Jiwa nasionalisme Chairil berkembang dalam kondisi zaman penjajahan Jepang. Ia menyatakan menentang penjajah saat berpidato di depan Angkatan Baru Pusat Kebudayaan, 7 Juli 1943. Sesudah kemerdekaan, sikap juangnya semakin kuat terlukis dalam puisi-puisinya yang lahir bukan hanya berdasar perenungan di balik meja. Peristiwa agresi militer Belanda I pada 21 Juli 1947 direkam Chairil dalam sajak berjudul “Krawang-Bekasi”. Kala itu, ia terlibat langsung dalam pertempuran. “Persetujuan dengan Bung Karno”, puisinya yang lain, menggambarkan pula suasana pergolakan setelah kemerdekaan 1945.
Tapak berkesenian Chairil yang demikian mencuatkan namanya sebagai pelopor angkatan 45 yang mendobrak angkatan sebelumnya. Chairil sendiri yang memilih “angkatan 45” untuk menyebut generasi seniman dan sastrawan sesudah masa perang. Baru sesudah ia meninggal pada 1949, banyak sastrawan menabalkan Chairil sebagai simbol angkatan 45.
Ia adalah penulis yang sangat produktif.
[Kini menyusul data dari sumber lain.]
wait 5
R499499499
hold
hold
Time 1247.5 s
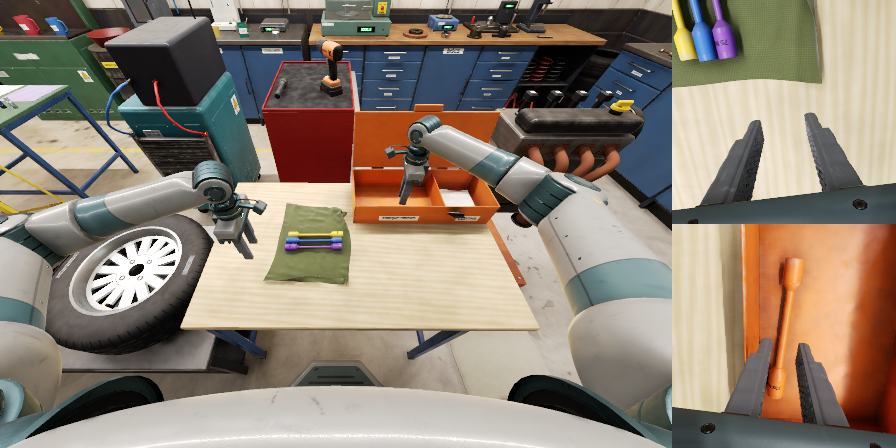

Meninggal di usia 27, namun sepanjang hidupnya yang singkat itu ia telah membuat 70 sajak asli, 4 sajak saduran, 10 sajak terjemahan, 6 prosa asli, dan 4 prosa terjemahan. Terkenal dengan potret diri yang ikonik dalam pose mengisap sebatang rokok, Chairil menghasilkan sajak-sajak yang memperkaya khazanah sastra Indonesia.

#5
Jalan Pos Daendels
2017
Membentang dari Anyer, Jawa Barat sampai Panarukan, Jawa Timur, Jalan Raya Pos dibangun hanya dalam setahun, 1808-1809. Kala itu, Herman Willem menjabat Gubernur Jenderal Hindia Belanda. Buku ini mengisahkan liputan Tempo menyusuri ruas-ruas Jalan Raya Pos. Ada kawasan tempat perkebunan pekerja rodi di zaman Daendels, yang juga makam jenazah korban penembakan misterius Orde Baru. Terdapat pula kelenteng-kelenteng yang setiap Cap Go Meh menggelar arak-arakan melewati Jalan Pos Daendels. Tak hanya itu, tersaji kisah pencarian awal stasiun pos Daendels di Serang, Banten, serta lokalisasi di sepanjang Pantai Utara Jawa.